Categories: Evangelism
  1. 2013-01-16 at 01:38 EST

    Yes, open source is a mindset – which may or may not involve actual code (one hopes that it does, but I posit that it’s not mandatory). The mindset is openly sharing what you have for the greater good of humanity, IMO. Thus, open source is not restricted to simply software, but you can have open source hardware, open source cookies, or anything else really.

    • 2013-01-16 at 08:52 EST

      Mmmm… Open source cookies!

  2. 2013-01-16 at 02:33 EST

    Just engage with your free open source of your choice and make it better. You can write code or documentation, translate, help in their infrastructure, marketing or help other users

  3. lorenzo@fotonsoft.hu
    2013-01-16 at 05:05 EST

    I think Open Source is like a religion – I also have a weird tattoo on my arm which reads “In Code We Trust” :)
    You can be a part of it by:
    – using it (Firefox/LibreOffice/etc)
    – “converting” other people (make them use Open Source software)
    – making effort (for free) on open source software (reporting bugs, fixing bugs, or even implementing new requested features)
    – the most wonderful: you can even get paid by being an Open Source Developer

    (the following case was experienced by myself a few times, 2 of my friends are such “employers” for tiny projects)

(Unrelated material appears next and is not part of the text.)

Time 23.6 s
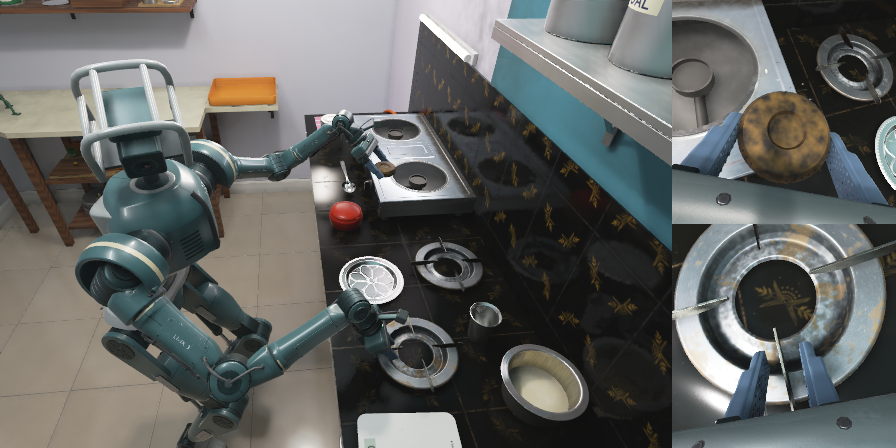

    Imagine that a web-developer company use open source for commercial web applications, (e.g. Joomla / Drupal / Tiki / etc)
    It’s easier for them to add (originally intented to be closed source) new features (modules) , release them open source, give it to the community,

    then just keep their developments updated every time:
    Once in a while a new version comes out from the original framework, the modules have to be updated as well, bugfixes are only up to the company, etc…

    The company just “invests” into that project like it would do originally, but instead of closing the source, it just releases it open source.

    If the company give to the community, the community will probably give back or give back more than the company invested :)

    Such a nice thing, isn’t it?

  4. Bucky
    2013-01-16 at 13:11 EST

    As evidenced by other comments, being “involved” is something of a fluid concept.

    I started out with open source by simply using it.

    Eventually, I ran across something that I had the ability to change to suit myself. I simply changed it for my own self. But since every upstream update meant I had to re-apply my own changes, I eventually submitted my change as a suggestion just to make my life easier.

    Sometimes I’ll run across a question online somewhere that I once had, for which the answer was somewhat hard-won (for me). So I’ll answer it.

    I’m kind of on-again, off-again, so my experience probably isn’t helpful if you intend to be a heavy-hitter, but it was really easy to get involved in the minor way I’m involved.